Alistair came forward, pouring himself a glass full of fiery whiskey from the decanter on the table. Alistair swallowed downall the whiskey, shuddered, and set his glass back down. He looked at David.

“I need to talk to you.”

“And you seek courage to do so, so it seems.”

“Aye, that’s true.”

“Talk to me, then, Alistair.”

“I should have told you the truth—that truth which I know—when I came upon you and your brother in the tunnel.”

“Any truth you have to tell me now, I’ll be glad to hear.”

Alistair hesitated only a moment longer. “Well, I was not surprised to discover that you weren’t dead.”

“Why was that?”

“Because,” Alistair said, and he held his gaze steady with David’s, “I’ve known since the morning that charred corpse was discovered it was not yours, and that somewhere, you were alive.”

“How could you have known that?” David demanded.

“Because I was the one who switched your body with that of the convict. I was the one who carried Shawna from the stables before the flames could consume her, and I was the one who saw to it that the convict’s body was charred beyond recognition before placing it there beside her.

“And I was the one who made sure that the convict, Collum MacDonald, was buried in the crypt below, in a coffin bearing your name.”

CHAPTER 22

James McGregor sipped brandy, enjoying the comfort of the Queen Anne chair before the fire, his legs stretched out on the footstool before it. The flames warmed his face, and he offered Shawna a smile that managed to make his ugly little face somehow beautiful.

But though he’d accepted her invitation for a brandy, and though he sat so comfortably in the chair, he looked at her and said, “You know, Lady MacGinnis, I cannot tell you a thing. Not a single thing. It isn’t my place.”

Across from him, Shawna frowned. “Not even where he has had the wee lad taken?”

James leaned forward. “I swear, he’s quite safe—will that help you?”

“‘It will help. But what that tyrant has asked of you is quite cruel, you know.”

James smiled, swirling his brandy in his glass. “The lad is healthy, well-tended, and in fine health.”

“How do you know?”

He glanced at her, startled. “Why…I was a physician, my lady. In a different life. The lad is well, and your Sabrina willbe fine as well. I could have tended her tonight, but you wanted your friend here.”

“It was important to me. Edwina practices witchcraft, but she is not among these awful people. I know it.”

“So, it’s good that she came tonight,” he agreed and shrugged. “I met Laird Douglas upon a ship that was taking us both away for a lifetime of servitude. I only escaped my fate because of Laird Douglas, and therefore, though I do not consider him a tyrant, I do his bidding and gladly.”

“I don’t know where my child is, so his bidding is wrong,” Shawna said.

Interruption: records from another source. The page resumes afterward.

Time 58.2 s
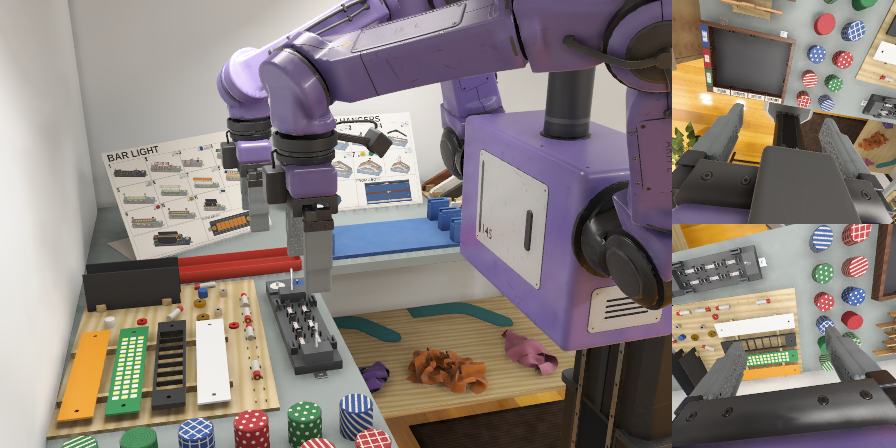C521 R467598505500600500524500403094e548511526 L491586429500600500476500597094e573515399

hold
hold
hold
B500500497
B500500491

James leaned toward her, swirling his brandy, enjoying the amber color. “You cannot imagine how fine it seems to sit in comfort and drink something of such quality,” he told her, and smiled.

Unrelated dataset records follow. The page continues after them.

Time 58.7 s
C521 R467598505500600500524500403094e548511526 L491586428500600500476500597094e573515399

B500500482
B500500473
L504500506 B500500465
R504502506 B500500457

“You are paying me no heed, Mr. McGregor.”

“Ah, but I am. I have been quite anxious to meet you, of course. In the very first moment, when Laird Douglas awoke to find himself called a murderer, he thought that you had been killed. And I think that he would have torn out the throats of captain, mate, and crew—before dying himself, of course—if he had not quickly realized that you were alive and well—he was the dead man.”